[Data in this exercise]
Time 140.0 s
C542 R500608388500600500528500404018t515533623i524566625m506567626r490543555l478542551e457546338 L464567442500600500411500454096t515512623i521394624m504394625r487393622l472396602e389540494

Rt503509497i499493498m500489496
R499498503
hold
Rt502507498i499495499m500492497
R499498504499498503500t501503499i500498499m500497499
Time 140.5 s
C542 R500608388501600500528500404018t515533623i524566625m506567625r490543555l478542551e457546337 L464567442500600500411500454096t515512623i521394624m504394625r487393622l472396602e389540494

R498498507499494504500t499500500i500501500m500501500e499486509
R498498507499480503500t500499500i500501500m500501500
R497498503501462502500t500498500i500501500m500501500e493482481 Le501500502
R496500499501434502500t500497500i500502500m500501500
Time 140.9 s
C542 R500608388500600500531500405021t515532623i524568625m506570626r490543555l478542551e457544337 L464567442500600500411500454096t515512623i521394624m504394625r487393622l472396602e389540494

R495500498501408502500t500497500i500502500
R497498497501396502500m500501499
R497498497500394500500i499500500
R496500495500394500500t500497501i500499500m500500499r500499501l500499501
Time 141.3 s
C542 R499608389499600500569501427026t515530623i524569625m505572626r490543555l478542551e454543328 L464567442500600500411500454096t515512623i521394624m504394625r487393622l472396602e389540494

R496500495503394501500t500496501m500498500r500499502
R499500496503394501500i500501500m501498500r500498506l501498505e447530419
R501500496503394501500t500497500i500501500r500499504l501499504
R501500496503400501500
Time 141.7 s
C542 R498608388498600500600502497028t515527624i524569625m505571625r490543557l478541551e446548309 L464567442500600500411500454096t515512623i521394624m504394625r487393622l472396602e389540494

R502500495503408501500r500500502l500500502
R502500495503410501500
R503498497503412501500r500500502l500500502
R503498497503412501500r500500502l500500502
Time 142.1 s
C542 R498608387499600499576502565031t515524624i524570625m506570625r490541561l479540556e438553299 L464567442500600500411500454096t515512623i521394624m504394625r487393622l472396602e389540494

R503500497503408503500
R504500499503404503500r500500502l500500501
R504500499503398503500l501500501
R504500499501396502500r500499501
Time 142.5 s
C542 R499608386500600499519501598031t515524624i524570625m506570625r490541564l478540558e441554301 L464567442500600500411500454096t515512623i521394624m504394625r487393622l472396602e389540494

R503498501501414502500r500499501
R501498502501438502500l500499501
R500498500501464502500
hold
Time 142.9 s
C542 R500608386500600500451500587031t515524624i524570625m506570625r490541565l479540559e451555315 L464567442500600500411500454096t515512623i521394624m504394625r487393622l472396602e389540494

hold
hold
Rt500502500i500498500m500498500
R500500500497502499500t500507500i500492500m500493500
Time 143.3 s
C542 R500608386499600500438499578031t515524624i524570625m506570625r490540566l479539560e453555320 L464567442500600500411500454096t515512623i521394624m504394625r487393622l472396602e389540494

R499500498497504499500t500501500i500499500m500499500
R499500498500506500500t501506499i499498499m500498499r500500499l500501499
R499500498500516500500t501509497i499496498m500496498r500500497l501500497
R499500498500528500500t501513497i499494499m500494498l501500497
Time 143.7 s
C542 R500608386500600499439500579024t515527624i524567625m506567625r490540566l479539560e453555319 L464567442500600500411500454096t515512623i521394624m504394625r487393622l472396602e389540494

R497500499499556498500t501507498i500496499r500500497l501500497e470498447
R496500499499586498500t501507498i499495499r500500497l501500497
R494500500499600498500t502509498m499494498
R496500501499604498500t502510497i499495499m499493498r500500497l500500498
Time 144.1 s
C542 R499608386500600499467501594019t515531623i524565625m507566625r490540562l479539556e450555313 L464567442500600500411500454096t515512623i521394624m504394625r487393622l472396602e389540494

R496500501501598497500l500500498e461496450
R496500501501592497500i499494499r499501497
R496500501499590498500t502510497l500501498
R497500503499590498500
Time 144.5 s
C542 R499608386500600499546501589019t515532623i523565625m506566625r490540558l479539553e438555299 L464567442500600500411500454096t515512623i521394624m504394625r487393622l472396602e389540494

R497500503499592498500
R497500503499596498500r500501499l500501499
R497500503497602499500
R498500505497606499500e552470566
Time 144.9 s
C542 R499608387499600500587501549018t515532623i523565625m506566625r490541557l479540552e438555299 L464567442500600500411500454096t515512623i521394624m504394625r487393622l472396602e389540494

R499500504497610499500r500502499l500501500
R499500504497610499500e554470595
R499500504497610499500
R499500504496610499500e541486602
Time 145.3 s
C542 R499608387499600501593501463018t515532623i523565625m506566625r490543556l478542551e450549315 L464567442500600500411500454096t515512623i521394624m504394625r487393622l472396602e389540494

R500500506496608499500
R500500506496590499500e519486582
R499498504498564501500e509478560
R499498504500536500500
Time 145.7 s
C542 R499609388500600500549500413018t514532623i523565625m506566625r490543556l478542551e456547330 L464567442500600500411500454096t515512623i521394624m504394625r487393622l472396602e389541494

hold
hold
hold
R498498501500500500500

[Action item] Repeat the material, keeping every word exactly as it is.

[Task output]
Time 140.0 s
C542 R500608388500600500528500404018t515533623i524566625m506567626r490543555l478542551e457546338 L464567442500600500411500454096t515512623i521394624m504394625r487393622l472396602e389540494

Rt503509497i499493498m500489496
R499498503
hold
Rt502507498i499495499m500492497
R499498504499498503500t501503499i500498499m500497499
Time 140.5 s
C542 R500608388501600500528500404018t515533623i524566625m506567625r490543555l478542551e457546337 L464567442500600500411500454096t515512623i521394624m504394625r487393622l472396602e389540494

R498498507499494504500t499500500i500501500m500501500e499486509
R498498507499480503500t500499500i500501500m500501500
R497498503501462502500t500498500i500501500m500501500e493482481 Le501500502
R496500499501434502500t500497500i500502500m500501500
Time 140.9 s
C542 R500608388500600500531500405021t515532623i524568625m506570626r490543555l478542551e457544337 L464567442500600500411500454096t515512623i521394624m504394625r487393622l472396602e389540494

R495500498501408502500t500497500i500502500
R497498497501396502500m500501499
R497498497500394500500i499500500
R496500495500394500500t500497501i500499500m500500499r500499501l500499501
Time 141.3 s
C542 R499608389499600500569501427026t515530623i524569625m505572626r490543555l478542551e454543328 L464567442500600500411500454096t515512623i521394624m504394625r487393622l472396602e389540494

R496500495503394501500t500496501m500498500r500499502
R499500496503394501500i500501500m501498500r500498506l501498505e447530419
R501500496503394501500t500497500i500501500r500499504l501499504
R501500496503400501500
Time 141.7 s
C542 R498608388498600500600502497028t515527624i524569625m505571625r490543557l478541551e446548309 L464567442500600500411500454096t515512623i521394624m504394625r487393622l472396602e389540494

R502500495503408501500r500500502l500500502
R502500495503410501500
R503498497503412501500r500500502l500500502
R503498497503412501500r500500502l500500502
Time 142.1 s
C542 R498608387499600499576502565031t515524624i524570625m506570625r490541561l479540556e438553299 L464567442500600500411500454096t515512623i521394624m504394625r487393622l472396602e389540494

R503500497503408503500
R504500499503404503500r500500502l500500501
R504500499503398503500l501500501
R504500499501396502500r500499501
Time 142.5 s
C542 R499608386500600499519501598031t515524624i524570625m506570625r490541564l478540558e441554301 L464567442500600500411500454096t515512623i521394624m504394625r487393622l472396602e389540494

R503498501501414502500r500499501
R501498502501438502500l500499501
R500498500501464502500
hold
Time 142.9 s
C542 R500608386500600500451500587031t515524624i524570625m506570625r490541565l479540559e451555315 L464567442500600500411500454096t515512623i521394624m504394625r487393622l472396602e389540494

hold
hold
Rt500502500i500498500m500498500
R500500500497502499500t500507500i500492500m500493500
Time 143.3 s
C542 R500608386499600500438499578031t515524624i524570625m506570625r490540566l479539560e453555320 L464567442500600500411500454096t515512623i521394624m504394625r487393622l472396602e389540494

R499500498497504499500t500501500i500499500m500499500
R499500498500506500500t501506499i499498499m500498499r500500499l500501499
R499500498500516500500t501509497i499496498m500496498r500500497l501500497
R499500498500528500500t501513497i499494499m500494498l501500497
Time 143.7 s
C542 R500608386500600499439500579024t515527624i524567625m506567625r490540566l479539560e453555319 L464567442500600500411500454096t515512623i521394624m504394625r487393622l472396602e389540494

R497500499499556498500t501507498i500496499r500500497l501500497e470498447
R496500499499586498500t501507498i499495499r500500497l501500497
R494500500499600498500t502509498m499494498
R496500501499604498500t502510497i499495499m499493498r500500497l500500498
Time 144.1 s
C542 R499608386500600499467501594019t515531623i524565625m507566625r490540562l479539556e450555313 L464567442500600500411500454096t515512623i521394624m504394625r487393622l472396602e389540494

R496500501501598497500l500500498e461496450
R496500501501592497500i499494499r499501497
R496500501499590498500t502510497l500501498
R497500503499590498500
Time 144.5 s
C542 R499608386500600499546501589019t515532623i523565625m506566625r490540558l479539553e438555299 L464567442500600500411500454096t515512623i521394624m504394625r487393622l472396602e389540494

R497500503499592498500
R497500503499596498500r500501499l500501499
R497500503497602499500
R498500505497606499500e552470566
Time 144.9 s
C542 R499608387499600500587501549018t515532623i523565625m506566625r490541557l479540552e438555299 L464567442500600500411500454096t515512623i521394624m504394625r487393622l472396602e389540494

R499500504497610499500r500502499l500501500
R499500504497610499500e554470595
R499500504497610499500
R499500504496610499500e541486602
Time 145.3 s
C542 R499608387499600501593501463018t515532623i523565625m506566625r490543556l478542551e450549315 L464567442500600500411500454096t515512623i521394624m504394625r487393622l472396602e389540494

R500500506496608499500
R500500506496590499500e519486582
R499498504498564501500e509478560
R499498504500536500500
Time 145.7 s
C542 R499609388500600500549500413018t514532623i523565625m506566625r490543556l478542551e456547330 L464567442500600500411500454096t515512623i521394624m504394625r487393622l472396602e389541494

hold
hold
hold
R498498501500500500500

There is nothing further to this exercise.